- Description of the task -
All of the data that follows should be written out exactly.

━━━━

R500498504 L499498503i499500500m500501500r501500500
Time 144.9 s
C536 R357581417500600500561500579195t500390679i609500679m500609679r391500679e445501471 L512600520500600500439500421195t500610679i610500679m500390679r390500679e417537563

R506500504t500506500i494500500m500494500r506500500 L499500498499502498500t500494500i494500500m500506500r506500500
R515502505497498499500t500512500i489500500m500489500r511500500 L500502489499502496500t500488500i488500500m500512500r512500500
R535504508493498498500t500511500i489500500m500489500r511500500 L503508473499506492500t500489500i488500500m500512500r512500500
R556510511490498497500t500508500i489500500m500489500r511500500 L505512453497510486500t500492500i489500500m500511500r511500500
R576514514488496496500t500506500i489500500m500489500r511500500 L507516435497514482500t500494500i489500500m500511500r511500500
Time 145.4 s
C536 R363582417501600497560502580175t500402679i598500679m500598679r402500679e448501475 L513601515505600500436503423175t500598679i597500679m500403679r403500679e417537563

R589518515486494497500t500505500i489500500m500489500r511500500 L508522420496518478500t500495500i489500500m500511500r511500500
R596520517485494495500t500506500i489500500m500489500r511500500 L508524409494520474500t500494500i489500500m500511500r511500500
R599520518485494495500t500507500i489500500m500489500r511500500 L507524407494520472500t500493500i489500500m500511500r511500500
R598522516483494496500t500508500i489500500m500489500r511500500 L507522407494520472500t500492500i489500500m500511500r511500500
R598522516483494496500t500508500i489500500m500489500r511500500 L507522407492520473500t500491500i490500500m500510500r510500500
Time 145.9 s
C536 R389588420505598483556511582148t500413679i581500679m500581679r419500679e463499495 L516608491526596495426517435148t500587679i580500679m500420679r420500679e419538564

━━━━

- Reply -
R500498504 L499498503i499500500m500501500r501500500
Time 144.9 s
C536 R357581417500600500561500579195t500390679i609500679m500609679r391500679e445501471 L512600520500600500439500421195t500610679i610500679m500390679r390500679e417537563

R506500504t500506500i494500500m500494500r506500500 L499500498499502498500t500494500i494500500m500506500r506500500
R515502505497498499500t500512500i489500500m500489500r511500500 L500502489499502496500t500488500i488500500m500512500r512500500
R535504508493498498500t500511500i489500500m500489500r511500500 L503508473499506492500t500489500i488500500m500512500r512500500
R556510511490498497500t500508500i489500500m500489500r511500500 L505512453497510486500t500492500i489500500m500511500r511500500
R576514514488496496500t500506500i489500500m500489500r511500500 L507516435497514482500t500494500i489500500m500511500r511500500
Time 145.4 s
C536 R363582417501600497560502580175t500402679i598500679m500598679r402500679e448501475 L513601515505600500436503423175t500598679i597500679m500403679r403500679e417537563

R589518515486494497500t500505500i489500500m500489500r511500500 L508522420496518478500t500495500i489500500m500511500r511500500
R596520517485494495500t500506500i489500500m500489500r511500500 L508524409494520474500t500494500i489500500m500511500r511500500
R599520518485494495500t500507500i489500500m500489500r511500500 L507524407494520472500t500493500i489500500m500511500r511500500
R598522516483494496500t500508500i489500500m500489500r511500500 L507522407494520472500t500492500i489500500m500511500r511500500
R598522516483494496500t500508500i489500500m500489500r511500500 L507522407492520473500t500491500i490500500m500510500r510500500
Time 145.9 s
C536 R389588420505598483556511582148t500413679i581500679m500581679r419500679e463499495 L516608491526596495426517435148t500587679i580500679m500420679r420500679e419538564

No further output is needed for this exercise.